Gifts That Give Back to You
How can a gift pay you back?
Your gift to The College of New Jersey Foundation does not have to be made outright, because we offer gift plans that pay you income in return for your contribution. You can receive fixed or variable income, take payments for your lifetime or for a term of years, and direct the income to beneficiaries other than yourself. In essence, you make a contribution to us yet retain benefits from what you gave away.
Your charitable deduction is based on the full market value of the assets you gave, minus the present value of the income interest you retained. The higher the income payout, the lower the deduction.
These flexible, creative gifts address a variety of your planning objectives. For our part, the return of income allows you to consider a more substantial gift to us than you might be able to afford in an outright format. Even though we cannot use these gifts until the death of the last income beneficiary, they give us long-term financial strength that will sustain us in the future.
Charitable Gift Annuity
A charitable gift annuity is a simple contract between you and a charitable organization that pays you a fixed dollar amount (an annuity) for your lifetime and that of another individual, if desired, based upon your age (s) at the time o your gift. The older you are, the higher the annuity. If you use appreciated property, such as stocks, to fund the gift annuity, you will escape the capital gains tax on the gift portion of the transaction and the remaining gain will be apportioned over your lifetime. This is a wonderful way to increase income from stocks that pay small dividends and carry heavy capital gains.
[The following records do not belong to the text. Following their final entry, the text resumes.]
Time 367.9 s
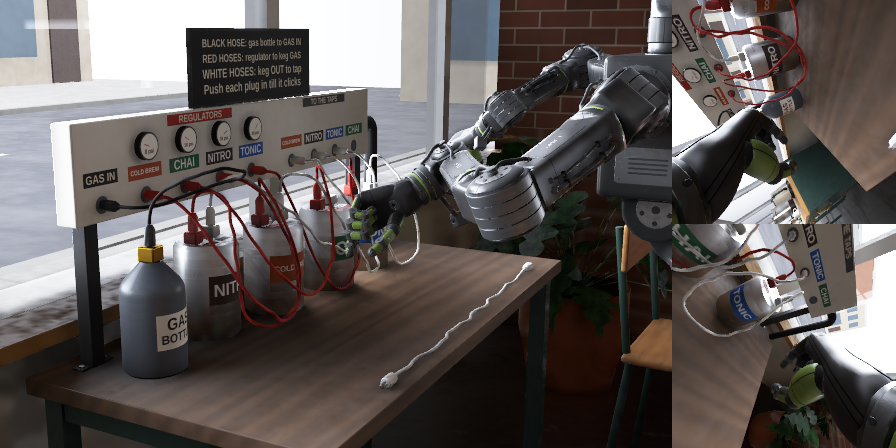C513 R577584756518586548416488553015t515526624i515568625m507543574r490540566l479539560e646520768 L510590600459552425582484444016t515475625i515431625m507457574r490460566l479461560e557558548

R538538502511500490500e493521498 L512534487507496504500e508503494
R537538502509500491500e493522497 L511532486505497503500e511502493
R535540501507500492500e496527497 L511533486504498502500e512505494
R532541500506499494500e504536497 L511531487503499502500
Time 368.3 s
A Deferred Charitable Gift Annuity
A deferred charitable gift annuity offers current tax benefits but delays the income until you reach a specified age. In exchange for agreeing to defer your income for a period of time, you will receive a higher interest rate, depending on your age and length of the deferral period. If you are considering a gift annuity, but do not need the income immediately, you may wish to compare the benefits of a deferred gift annuity to determine which method is most advantageous.
Another variation is the flexible deferred charitable gift annuity. With this plan, you do not have to choose a date to begin payments in advance. You can elect to wait a period no sooner than 10 years, but no more than 20 years. With this plan, however, the charitable deduction is determined by the payout’s lowest possible starting date, which would be a minimum of 10 years.
A Charitable Remainder Annuity Trust (CRAT)
A charitable remainder trust is a trust that will pay the donor (and one or more other named beneficiaries, if desired) a specified annuity income either for life or for a period of time not to exceed 20 years.
A charitable remainder unitrust or CRUT has many of the same attributes as CRAT, but with more flexibility and planning opportunities.
Pooled Income Fund
A pooled income fund is a common trust fund established and maintained by a charitable organization to receive contributions from many individual donors. The donors to the fund retain an income interest in the fund for their lifetimes. The payout to income beneficiaries is determined by the interest and dividends earned by the fund each year.
N.B. The College of New Jersey does not currently offer a Pooled Income Fund.